Why Sponsor Oils? | blog | oilshell.org

Oil 0.12.7 - Garbage Collector Problems

2022-10-20

For the last few months, we've been translating Oil to fast native code, with help from an NLnet grant.

It's time to come up for air and give a status update! This post describes recent work on the garbage collector, which I checkpointed in recent releases.

Oil version 0.12.7 - Source tarballs and documentation.

We've learned a lot, changed a lot of code, and have a new collector working. I aim to convey a sense of that by sharing two narratives. Each one revolves around a technical design problem:

  1. GC rooting: How does the app tell the garbage collector where to start tracing?
  2. What data structures should we use to make a portable, fork()-friendly collector?
Table of Contents
Background and Motivation
Recent Results and Changes
A Small Core in C++
Switching to Non-Moving Mark and Sweep
Testing Gold: ASAN with GC_EVERY_ALLOC
Problem: GC Rooting
The f(g(), h()) Problem
"Return Value Rooting" Policy
Problem: fork()-friendly Collector Data Structures
Can Mark Bits be Separate, Portably?
The Skew Language Has a Similar C++ Runtime
unordered_set<void*>::insert Slower Than malloc(1)
New Object Header
Future Milestones
Removing Dev Friction / Improving Tools
Declarative Ninja / Mini Bazel
Soil CI: Unifying Shell and Containers?
Unix Philosophy: Ninja vs. Docker
Conclusion
Please Sponsor
Help Wanted
Appendix
Closed Issues
Metrics for the 0.12.7 Release

Background and Motivation

For background, see Garbage-Collected Heap in C++, Shaped Like Typed Python.

We haven't finished our collector, but it passes many tests, and I believe we have good solutions to some tricky problems. I hope that experienced engineers will provide feedback, and help us with the code.

This post also mentions improvements to our dev tools, which make use of shell scripts, Ninja, and Docker.


If you appreciate this work, please sponsor Oil! We need the money, and are using it.

Recent Results and Changes

A Small Core in C++

Jesse and I finished unifying the "old STL" and "Cheney" C++ experiments, mentioned in August's release notes.

It looks like the shell will have less than 7,000 lines of hand-written C++ code, which is a great result! The Line Counts for Translation show:

This is our "unsafe core". The remaining ~80K lines of C++ are translated from high-level languages. Comparisons:

One reason that we're writing a garbage collector is to eliminate the possibility of memory safety bugs in the interpreter logic. You can't express a buffer overflow or use-after-free in Python! (Or in regular languages.)

Another reason is that the Oil language itself has garbage-collected data structures.

(Our number will increase when we write C++ wrappers for libraries like GNU readline, but not by a lot.)

Switching to Non-Moving Mark and Sweep

After unifying those experiments, we immediately switched to a non-moving mark-sweep collector.

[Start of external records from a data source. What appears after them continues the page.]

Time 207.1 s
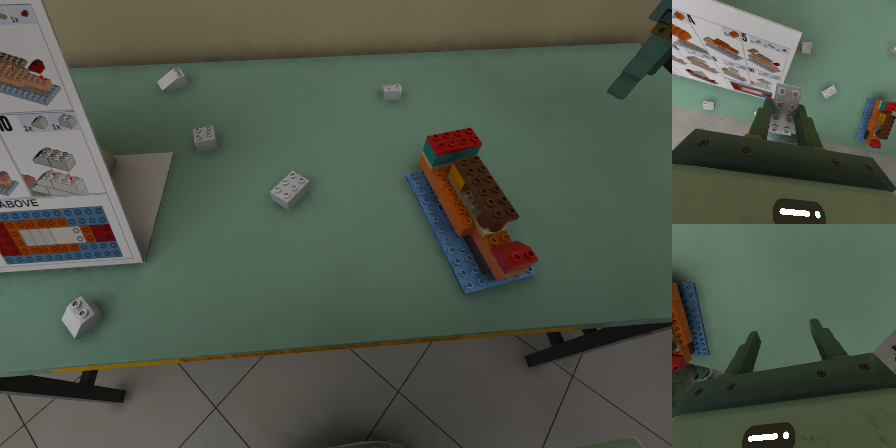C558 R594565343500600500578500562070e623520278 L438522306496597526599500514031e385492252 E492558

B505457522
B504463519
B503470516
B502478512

This is very different than the moving Cheney collector!

Why? When we revived the Cheney experiment, it was clear it never worked that well. Our stress tests exposed several crashes, which were mainly due to the "GC Rooting" problem.

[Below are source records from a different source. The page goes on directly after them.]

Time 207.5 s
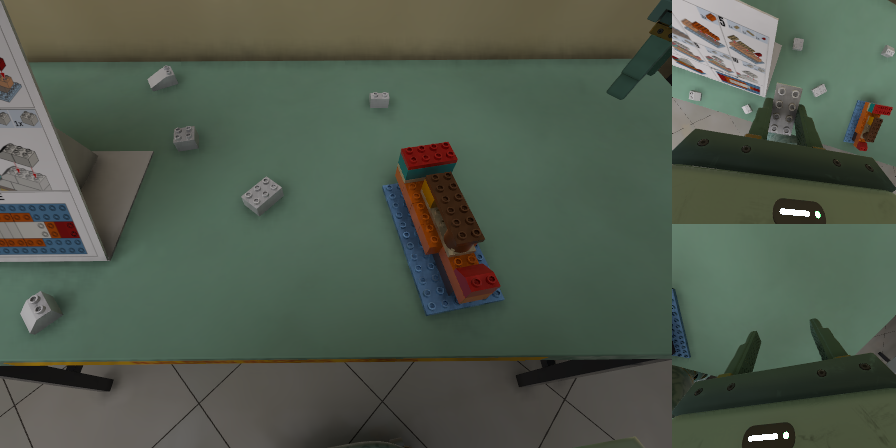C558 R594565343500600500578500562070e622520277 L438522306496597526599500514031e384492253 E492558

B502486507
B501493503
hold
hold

I also realized that writing a moving collector for the metalanguage of C++ is quite different than writing it for Python or OSH. No reader has pointed this out, but I'm honestly not sure it's even possible in standard C++! For example, it's disorienting that you have to copy and root the this pointer:

FunctionThatMayAllocate();

MyMethod();              # invalid implicit this
this->MyMethod();        # invalid explicit this

auto self = this;        # make a copy that can be moved
StackRoots _r({&self});  # tell the GC about it
self->MyMethod();        # happens to work

(I recall a StackOverflow post where someone said they asked Bjarne Stroustrop to add a "re-address me" operator to C++ to properly support moving collection.)

So we're now implementing a more straightforward garbage collector. But this means we'll need to do more optimization.

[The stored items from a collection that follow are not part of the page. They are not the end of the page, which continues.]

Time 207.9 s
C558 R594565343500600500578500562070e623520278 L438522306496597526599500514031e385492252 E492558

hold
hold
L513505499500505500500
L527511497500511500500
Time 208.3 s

The reasoning behind Cheney was sound: our workload is allocation-heavy, and a few weeks ago we indeed saw free() at the top of perf profiles. (The Cheney algorithm doesn't free() dead objects; its collection time is proportional to the size of live set.)

Testing Gold: ASAN with GC_EVERY_ALLOC

Switching algorithms had an unexpected benefit: we learned that the Cheney approach is not quite compatible with AddressSanitizer (ASAN), a critical tool for finding memory errors.

When we turned on the mark-sweep collector, bugs were more reliably flagged by ASAN. It appears that we were "missing" bugs with Cheney!

In hindsight, this is obvious because ASAN works by instrumenting malloc(), but Cheney uses its own bump allocator. In contrast, mark-sweep uses the standard malloc() interface.


So we now have a great testing strategy: ASAN combined with #ifdef GC_EVERY_ALLOC, which stress tests the GC.

I remember reading the following advice in the es shell paper: have a mode to collect on every allocation, and use guard pages to force segfaulting as early as possible. (es uses a Cheney collector, which was inspiration for our first design.)

But it's one thing to read advice, and another to learn it the hard way!

So, after this experience, I want to pass along a modern version of that advice. If you're writing a (simple) garbage collector, make sure there's a build that uses the malloc() and free() interface, and test it with ASAN and GC_EVERY_ALLOC.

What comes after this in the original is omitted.